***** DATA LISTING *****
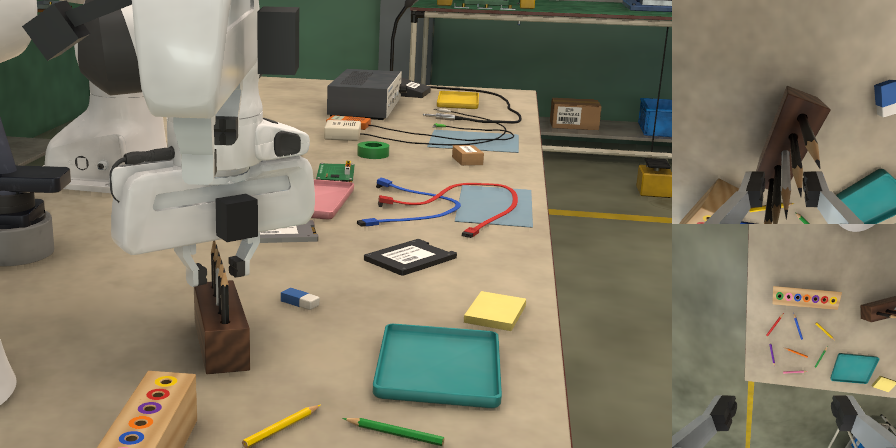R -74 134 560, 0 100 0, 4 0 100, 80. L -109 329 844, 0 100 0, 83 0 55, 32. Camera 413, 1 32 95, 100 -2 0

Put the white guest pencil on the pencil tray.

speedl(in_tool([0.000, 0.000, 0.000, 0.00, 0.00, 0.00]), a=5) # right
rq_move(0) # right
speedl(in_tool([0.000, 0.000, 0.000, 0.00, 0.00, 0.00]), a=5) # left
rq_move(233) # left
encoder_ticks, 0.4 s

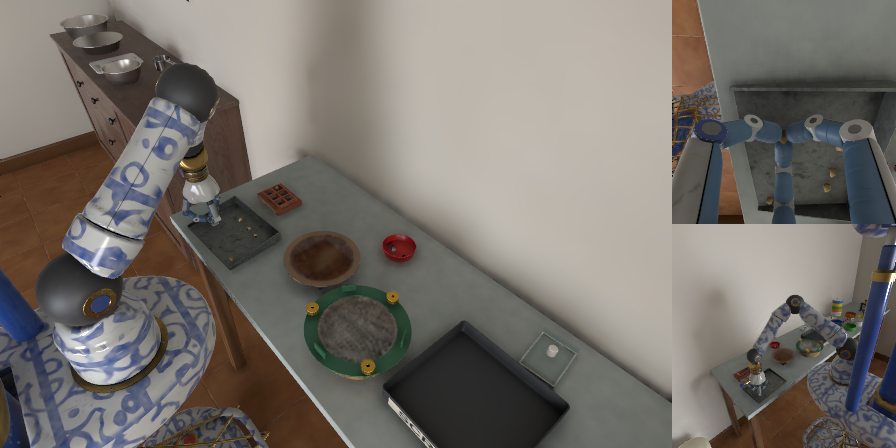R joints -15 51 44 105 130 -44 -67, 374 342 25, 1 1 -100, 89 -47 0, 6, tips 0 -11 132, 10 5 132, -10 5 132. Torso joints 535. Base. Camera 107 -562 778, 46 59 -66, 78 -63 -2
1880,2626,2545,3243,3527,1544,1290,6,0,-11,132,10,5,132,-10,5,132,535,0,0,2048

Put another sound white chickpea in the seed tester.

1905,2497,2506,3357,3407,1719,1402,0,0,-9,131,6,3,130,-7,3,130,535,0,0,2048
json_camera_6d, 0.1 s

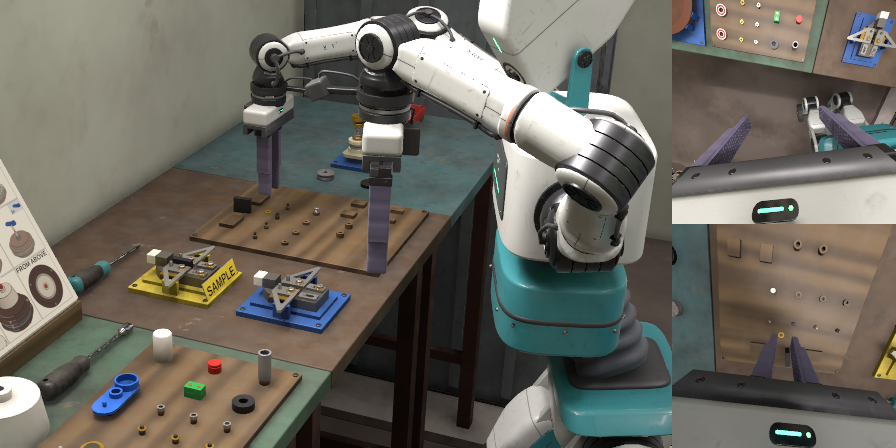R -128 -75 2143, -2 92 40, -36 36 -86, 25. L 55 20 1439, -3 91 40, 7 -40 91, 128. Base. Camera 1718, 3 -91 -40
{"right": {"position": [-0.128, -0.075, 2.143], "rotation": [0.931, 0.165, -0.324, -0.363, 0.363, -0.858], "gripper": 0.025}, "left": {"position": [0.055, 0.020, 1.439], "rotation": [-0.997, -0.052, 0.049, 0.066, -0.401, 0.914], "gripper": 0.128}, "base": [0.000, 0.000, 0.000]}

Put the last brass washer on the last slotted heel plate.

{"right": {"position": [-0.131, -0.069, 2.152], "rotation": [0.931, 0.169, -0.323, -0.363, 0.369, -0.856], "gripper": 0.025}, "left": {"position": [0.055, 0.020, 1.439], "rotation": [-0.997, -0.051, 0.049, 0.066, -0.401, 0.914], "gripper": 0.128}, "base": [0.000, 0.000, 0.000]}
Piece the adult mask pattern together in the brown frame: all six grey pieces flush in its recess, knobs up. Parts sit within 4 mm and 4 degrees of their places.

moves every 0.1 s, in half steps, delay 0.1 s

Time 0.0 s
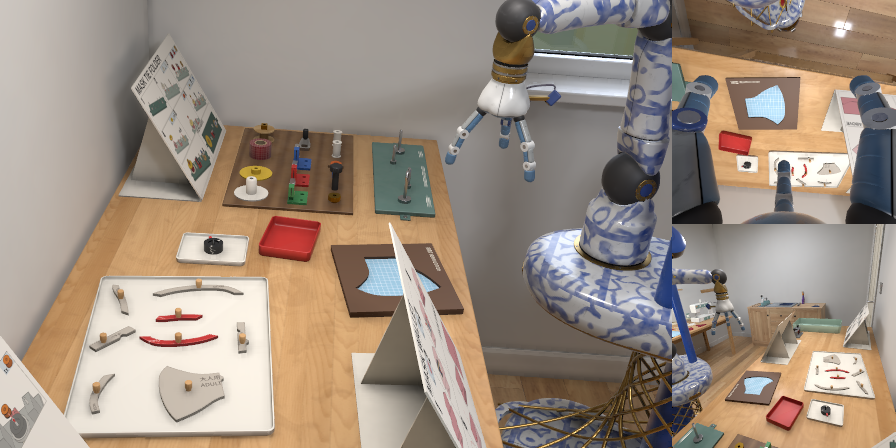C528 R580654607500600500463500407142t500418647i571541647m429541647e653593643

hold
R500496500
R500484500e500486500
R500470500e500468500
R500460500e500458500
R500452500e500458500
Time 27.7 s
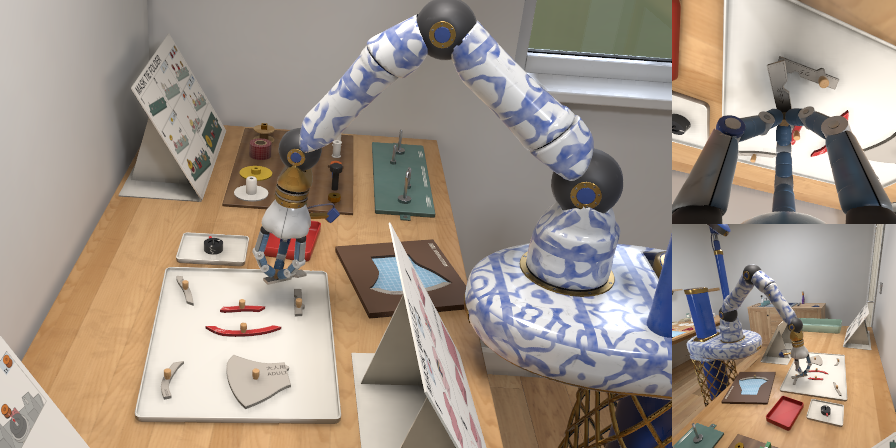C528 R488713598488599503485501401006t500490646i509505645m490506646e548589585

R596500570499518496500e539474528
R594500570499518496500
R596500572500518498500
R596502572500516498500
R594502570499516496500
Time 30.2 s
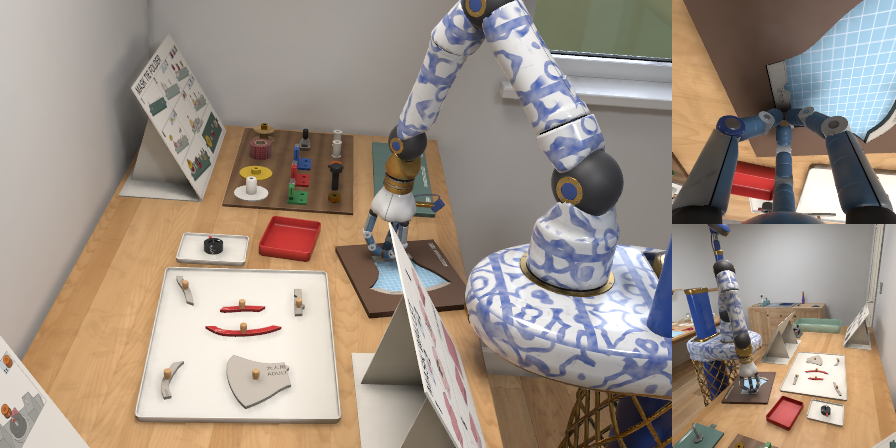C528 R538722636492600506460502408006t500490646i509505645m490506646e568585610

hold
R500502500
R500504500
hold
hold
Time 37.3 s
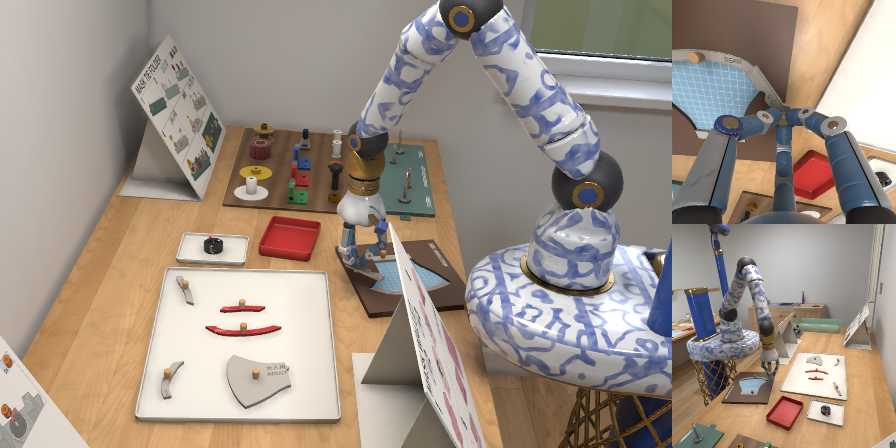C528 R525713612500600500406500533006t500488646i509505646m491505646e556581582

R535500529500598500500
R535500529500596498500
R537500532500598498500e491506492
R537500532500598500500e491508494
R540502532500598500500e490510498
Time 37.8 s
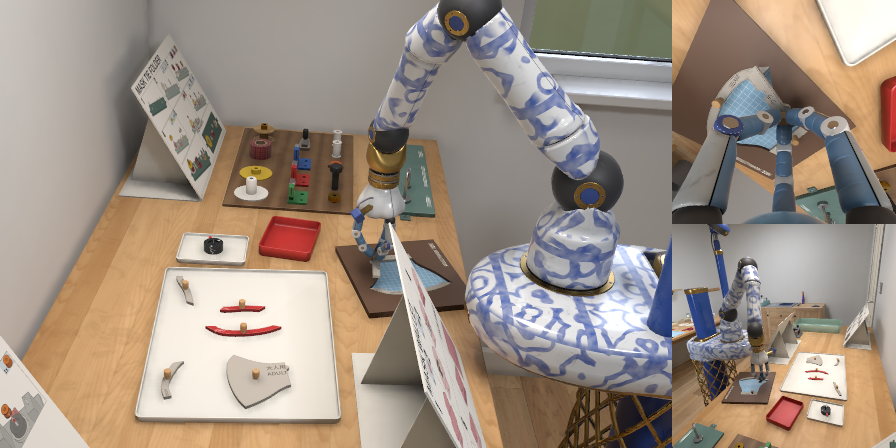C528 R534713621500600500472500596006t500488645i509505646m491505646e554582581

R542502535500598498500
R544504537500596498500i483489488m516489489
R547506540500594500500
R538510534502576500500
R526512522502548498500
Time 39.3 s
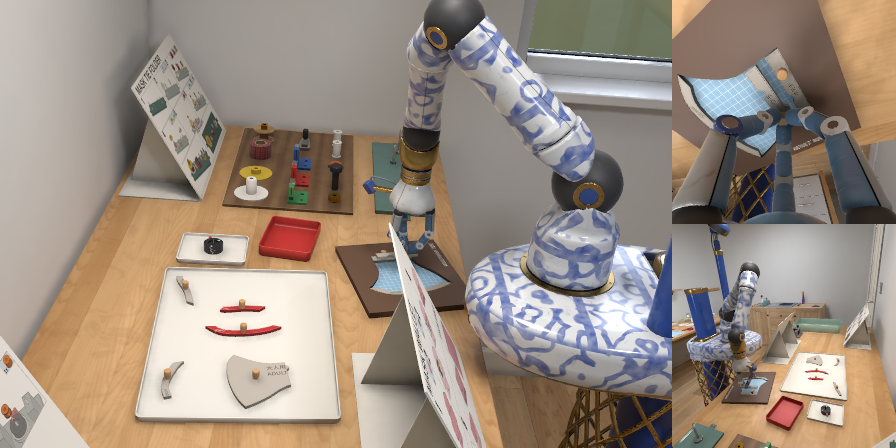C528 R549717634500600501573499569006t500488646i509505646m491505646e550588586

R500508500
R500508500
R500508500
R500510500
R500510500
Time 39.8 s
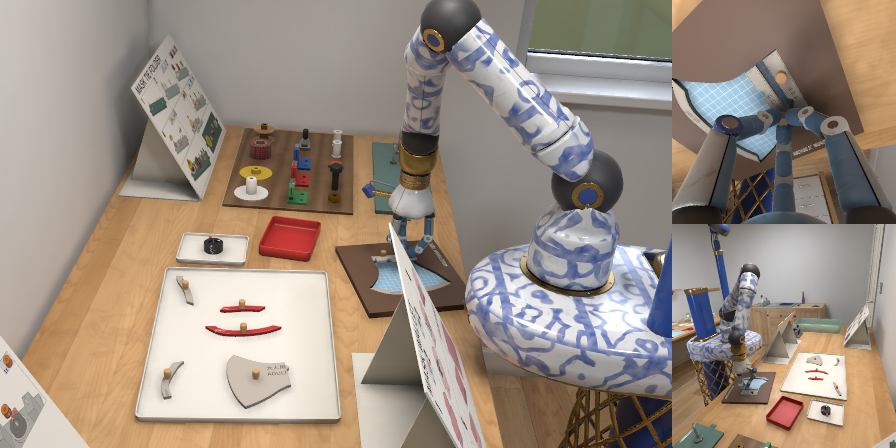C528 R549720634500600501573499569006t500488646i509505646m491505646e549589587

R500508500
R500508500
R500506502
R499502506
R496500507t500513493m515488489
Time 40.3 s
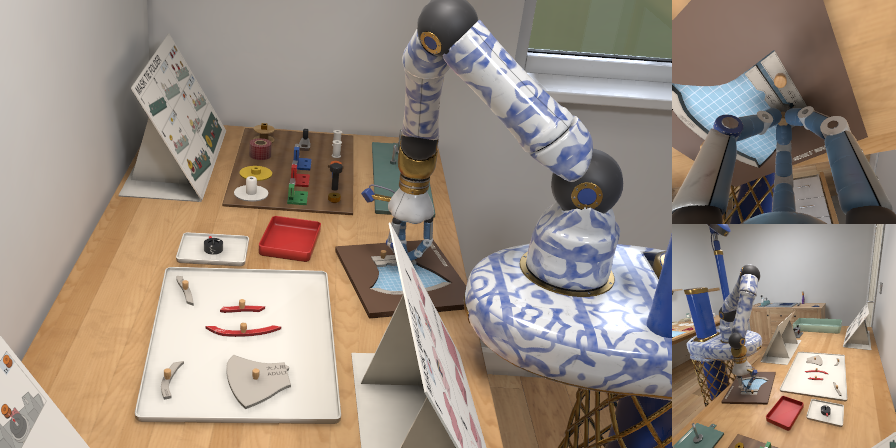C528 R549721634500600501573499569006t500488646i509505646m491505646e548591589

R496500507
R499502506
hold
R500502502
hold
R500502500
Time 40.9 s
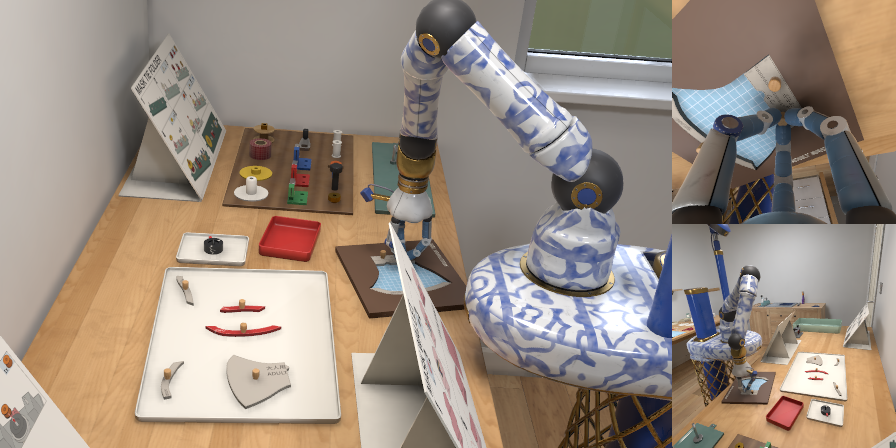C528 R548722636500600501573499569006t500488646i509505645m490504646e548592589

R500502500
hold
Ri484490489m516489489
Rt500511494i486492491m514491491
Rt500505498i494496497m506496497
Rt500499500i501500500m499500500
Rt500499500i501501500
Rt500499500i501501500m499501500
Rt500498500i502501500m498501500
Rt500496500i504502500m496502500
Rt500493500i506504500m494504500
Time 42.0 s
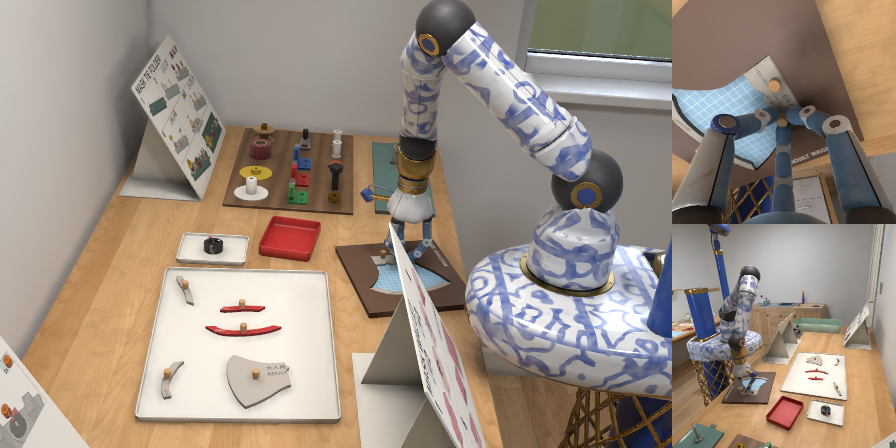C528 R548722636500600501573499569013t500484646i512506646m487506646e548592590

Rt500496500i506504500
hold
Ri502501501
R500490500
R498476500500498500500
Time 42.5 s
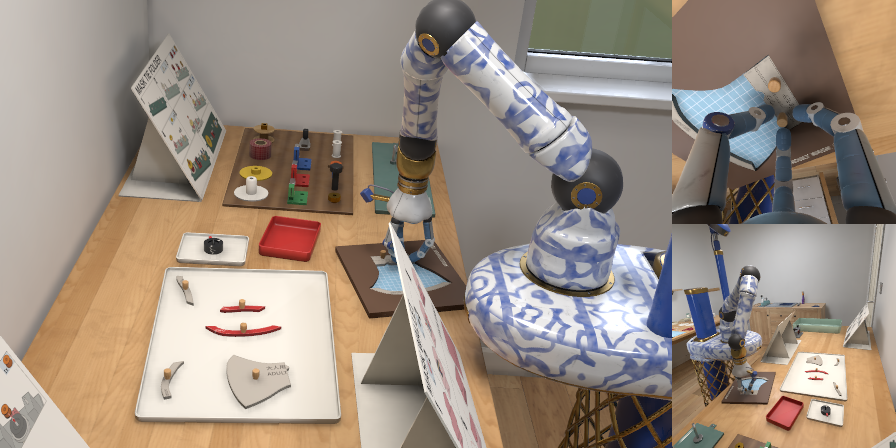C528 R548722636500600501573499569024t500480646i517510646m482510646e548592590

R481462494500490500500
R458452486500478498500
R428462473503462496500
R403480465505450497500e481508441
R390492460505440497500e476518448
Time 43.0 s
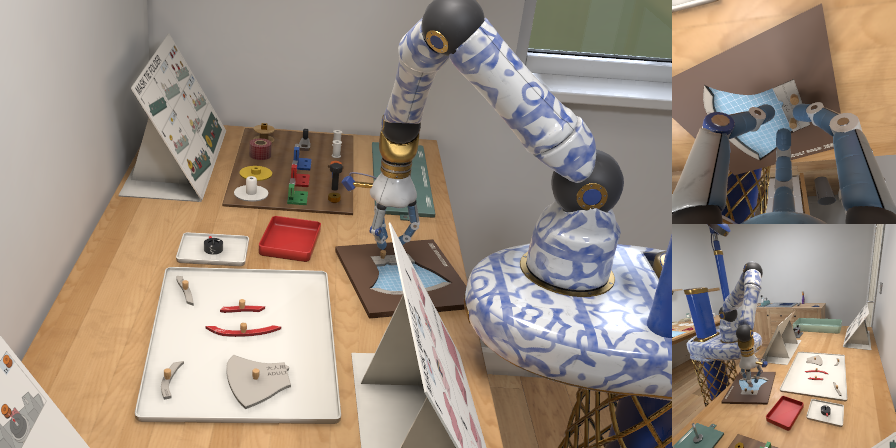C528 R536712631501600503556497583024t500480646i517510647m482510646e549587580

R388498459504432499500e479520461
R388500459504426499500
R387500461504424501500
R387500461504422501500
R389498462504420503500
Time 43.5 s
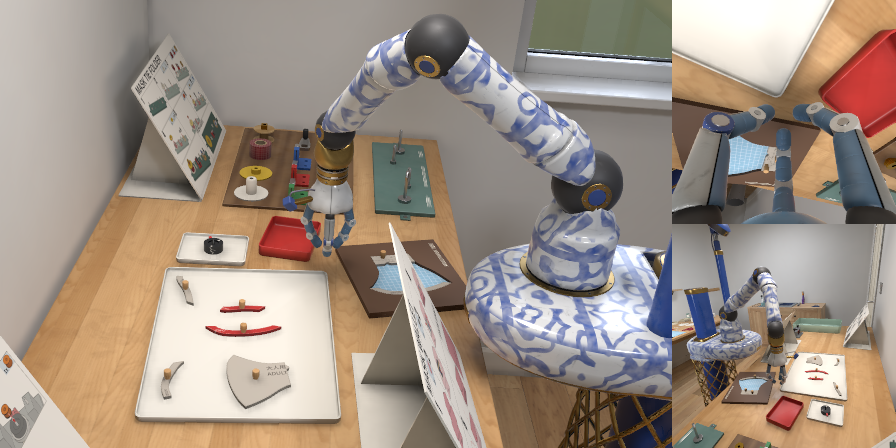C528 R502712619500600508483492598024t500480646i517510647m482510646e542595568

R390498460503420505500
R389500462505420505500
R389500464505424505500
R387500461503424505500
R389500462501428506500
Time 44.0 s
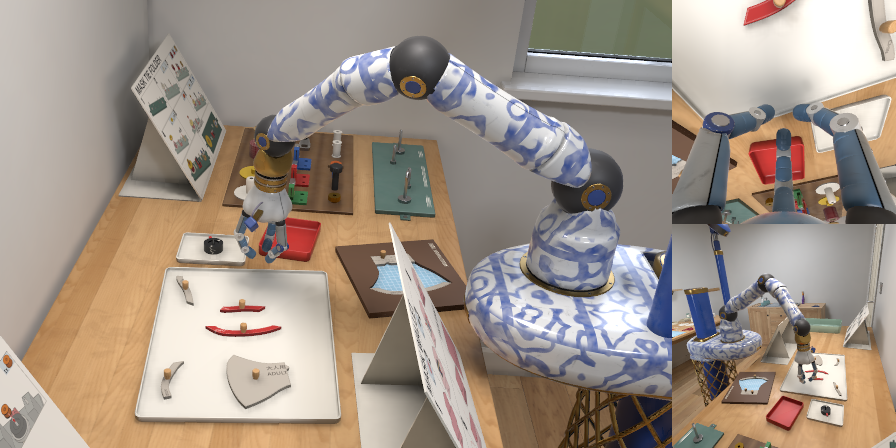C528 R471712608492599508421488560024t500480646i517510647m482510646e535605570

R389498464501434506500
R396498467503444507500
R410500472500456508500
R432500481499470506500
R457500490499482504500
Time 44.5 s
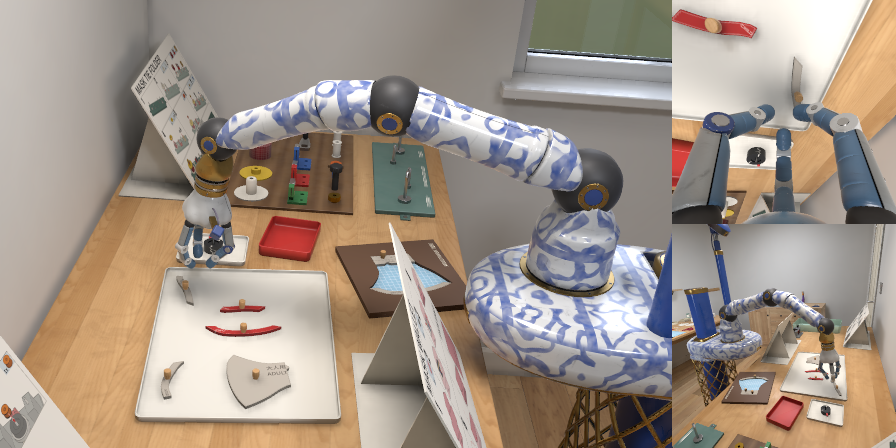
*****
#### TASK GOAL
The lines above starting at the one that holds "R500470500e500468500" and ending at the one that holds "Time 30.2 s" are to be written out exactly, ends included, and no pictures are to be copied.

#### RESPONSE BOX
R500470500e500468500
R500460500e500458500
R500452500e500458500
Time 27.7 s
C528 R488713598488599503485501401006t500490646i509505645m490506646e548589585

R596500570499518496500e539474528
R594500570499518496500
R596500572500518498500
R596502572500516498500
R594502570499516496500
Time 30.2 s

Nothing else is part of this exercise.